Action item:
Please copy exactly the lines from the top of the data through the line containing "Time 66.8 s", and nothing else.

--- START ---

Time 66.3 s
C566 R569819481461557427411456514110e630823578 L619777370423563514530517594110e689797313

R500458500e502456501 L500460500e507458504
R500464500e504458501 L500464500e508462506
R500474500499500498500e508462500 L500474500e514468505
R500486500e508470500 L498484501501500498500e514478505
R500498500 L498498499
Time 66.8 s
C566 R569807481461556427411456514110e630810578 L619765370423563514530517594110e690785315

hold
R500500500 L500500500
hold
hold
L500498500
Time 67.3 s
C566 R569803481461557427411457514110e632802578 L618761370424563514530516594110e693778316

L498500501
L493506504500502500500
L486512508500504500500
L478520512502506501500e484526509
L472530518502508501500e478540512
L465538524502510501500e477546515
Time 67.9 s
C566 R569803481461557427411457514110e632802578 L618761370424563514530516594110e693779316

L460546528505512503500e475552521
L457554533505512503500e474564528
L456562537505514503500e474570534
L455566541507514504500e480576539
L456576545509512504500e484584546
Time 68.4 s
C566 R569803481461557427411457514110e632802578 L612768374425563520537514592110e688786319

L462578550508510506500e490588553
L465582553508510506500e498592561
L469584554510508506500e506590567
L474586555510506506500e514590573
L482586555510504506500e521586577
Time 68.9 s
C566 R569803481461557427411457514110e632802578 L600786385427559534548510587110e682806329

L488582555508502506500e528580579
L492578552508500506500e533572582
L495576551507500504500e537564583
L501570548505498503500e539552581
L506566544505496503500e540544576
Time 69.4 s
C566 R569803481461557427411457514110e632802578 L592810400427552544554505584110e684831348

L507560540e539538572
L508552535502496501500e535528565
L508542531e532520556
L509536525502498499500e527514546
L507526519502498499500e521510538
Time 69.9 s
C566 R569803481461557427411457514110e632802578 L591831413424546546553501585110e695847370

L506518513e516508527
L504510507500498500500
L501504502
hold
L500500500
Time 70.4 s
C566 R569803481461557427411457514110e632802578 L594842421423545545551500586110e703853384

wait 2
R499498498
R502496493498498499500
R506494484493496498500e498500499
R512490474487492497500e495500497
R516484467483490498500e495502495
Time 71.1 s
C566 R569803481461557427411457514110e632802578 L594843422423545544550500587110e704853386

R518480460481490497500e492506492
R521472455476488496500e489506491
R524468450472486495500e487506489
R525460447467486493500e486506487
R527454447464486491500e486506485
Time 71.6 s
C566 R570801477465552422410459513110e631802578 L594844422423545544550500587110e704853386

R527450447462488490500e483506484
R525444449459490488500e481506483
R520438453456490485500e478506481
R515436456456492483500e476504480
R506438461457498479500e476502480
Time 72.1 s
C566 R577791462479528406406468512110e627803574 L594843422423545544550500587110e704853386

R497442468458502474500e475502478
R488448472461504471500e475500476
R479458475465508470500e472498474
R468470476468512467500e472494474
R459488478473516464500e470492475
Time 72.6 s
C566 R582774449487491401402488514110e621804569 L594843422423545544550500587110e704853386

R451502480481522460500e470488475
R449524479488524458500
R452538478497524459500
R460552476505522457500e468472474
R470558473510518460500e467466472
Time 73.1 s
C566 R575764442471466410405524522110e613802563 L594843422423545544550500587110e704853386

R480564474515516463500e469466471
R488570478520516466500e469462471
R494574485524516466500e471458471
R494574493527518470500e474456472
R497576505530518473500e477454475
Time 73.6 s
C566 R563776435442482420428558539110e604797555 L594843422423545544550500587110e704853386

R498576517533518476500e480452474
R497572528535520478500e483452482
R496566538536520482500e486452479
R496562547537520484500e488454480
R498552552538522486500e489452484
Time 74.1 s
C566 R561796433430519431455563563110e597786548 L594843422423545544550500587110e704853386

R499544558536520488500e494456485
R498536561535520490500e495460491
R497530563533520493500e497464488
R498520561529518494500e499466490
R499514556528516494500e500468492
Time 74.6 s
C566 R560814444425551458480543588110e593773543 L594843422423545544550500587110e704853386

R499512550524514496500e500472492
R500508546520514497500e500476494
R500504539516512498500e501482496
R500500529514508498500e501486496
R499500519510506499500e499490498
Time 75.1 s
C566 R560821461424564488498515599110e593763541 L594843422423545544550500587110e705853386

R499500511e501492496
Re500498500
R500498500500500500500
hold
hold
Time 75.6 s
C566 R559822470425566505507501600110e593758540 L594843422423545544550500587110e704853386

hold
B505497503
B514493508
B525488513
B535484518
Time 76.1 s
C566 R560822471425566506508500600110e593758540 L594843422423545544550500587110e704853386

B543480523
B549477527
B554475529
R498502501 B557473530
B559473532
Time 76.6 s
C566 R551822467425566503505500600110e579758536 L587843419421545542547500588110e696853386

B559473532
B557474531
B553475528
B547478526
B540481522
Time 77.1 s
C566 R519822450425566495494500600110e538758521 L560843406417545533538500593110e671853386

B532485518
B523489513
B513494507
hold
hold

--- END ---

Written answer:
Time 66.3 s
C566 R569819481461557427411456514110e630823578 L619777370423563514530517594110e689797313

R500458500e502456501 L500460500e507458504
R500464500e504458501 L500464500e508462506
R500474500499500498500e508462500 L500474500e514468505
R500486500e508470500 L498484501501500498500e514478505
R500498500 L498498499
Time 66.8 s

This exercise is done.